Perhaps it is true but mine was tempered by dirt and tortured by the cold early mornings milking Ol Suzy, our Holstein cow.
We knew no other way of life. Our adventures were the survivable kind, our tragedies ambiguous and undramatic, observed as much as felt. We did not choose it and yet, if I could ever open myself, I suspect I’d find my father’s kind heart and steady hand guiding the way.
At every turn it seemed as if dad had something to teach us. The leader and the teacher while also mom’s enforcer. Dad was always there to back her up if needed. There was always some chore that would take a week to do, constantly reminding us of what we did wrong. We were always innocent you know. After all how much trouble could six little hellions get into? I remember the blue paint he sprayed on all his tools and wondered why – I think it was to make them easier to find just in case we forgot to put them back. Which happened quite often and we heard about it too.

The Pro Rodeo would’ve proud of some of our bull rides. It wasn’t eight second rides, we had no clock. Stay on as long as you could – sometimes it would be but a blink of an eye, other times until the bull gave up and decided it was ok for us to be up there. I think those young bulls had as much fun as we did.

He was my father and I am my father’s son. I used to carry a pocketknife because he always carried one. Now I find myself gesturing with my hands the way he used to do.

For many years I believed most things could be fixed with duct tape and baling wire.

The Fathers day card I could send to him would travel through many years and come to rest in my own mailbox. We are the same but we are not alike. But like him and like many fathers and sons I was filled with things difficult to say.

It’s easier for sons to relate to their mothers. The push and pull between father and son is complicated. Growing up you want his approval while you tell him to go to hell.

He was a stocky good looking country boy when he rescued mom from her difficult childhood. Six kids and 26 years of marriage leave many fond memories of a large family. His jovial laugh was ideal for the role of Santa Clause he played one winter for a local shopping center. But he was always our Santa.

I wonder about my dad and think about him from time to time. What would he be like today? What lessons would he have for me now?

Why didn’t he teach me to say “I love you” until it was too late. Why is that such a hard thing for fathers to teach their sons? Next to my father I am probably the most patient person I know. Thank you dad.

I study the photographs of my dad, looking for myself. I study myself in the mirror looking for my dad. Each day the pages of my life keep turning one chapter after another. Some days I see my dad and I wonder, but who am I?

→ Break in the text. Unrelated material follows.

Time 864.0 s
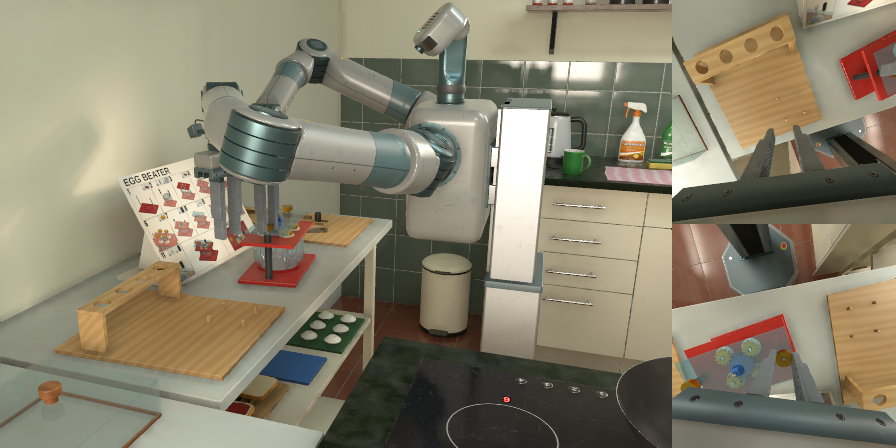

Dad taught me how to hunt, sneaking through the woods at a snail’s pace. Three steps’s, look and listen. A lesson well learned and reflected by the trophies on my walls, a tribute to the teacher. I still laugh at times, remembering one of our elk hunts. We were sleeping in a wall tent at the base of the Elk Horn Mountains of eastern Oregon and had just crawled into our sleeping bags for the evening when the wind picked up and started rustling the trees. Have you ever heard the eerie sounds of the forest at night while sleeping in a wall tent? It didn’t help that we’d seen fresh cougar tracks along the lake earlier that day. Coyotes singing in the distance – wind stirring the trees puffing up the tent with every gust. Everything is so much louder including moms scream when a wind gust caught the tent flap knocking the tin cup off the metal water can. She had such a death grip on dad there was no way he could’ve saved us from the spooks.
Tired from laughing we eventually surrendered to the sounds and fell asleep.

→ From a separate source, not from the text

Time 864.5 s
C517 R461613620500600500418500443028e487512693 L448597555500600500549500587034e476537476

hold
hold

I’m sure if he were alive today we would be great fishing buddies, setting around telling stories about one adventure after another.

Are you still wondering what happened in the barn that dark morning forty years ago..?
Ol Suzy didn’t give as much milk that morning because she was already in the stanchion and had been visited by someone else’s unfamiliar hands. This saga lived a short life because dad did what dads are supposed to do – He took care of the problem!

What a guy!

I know I wouldn’t hesitate to tell him I love him.

Happy Father’s Day to all the dads out there.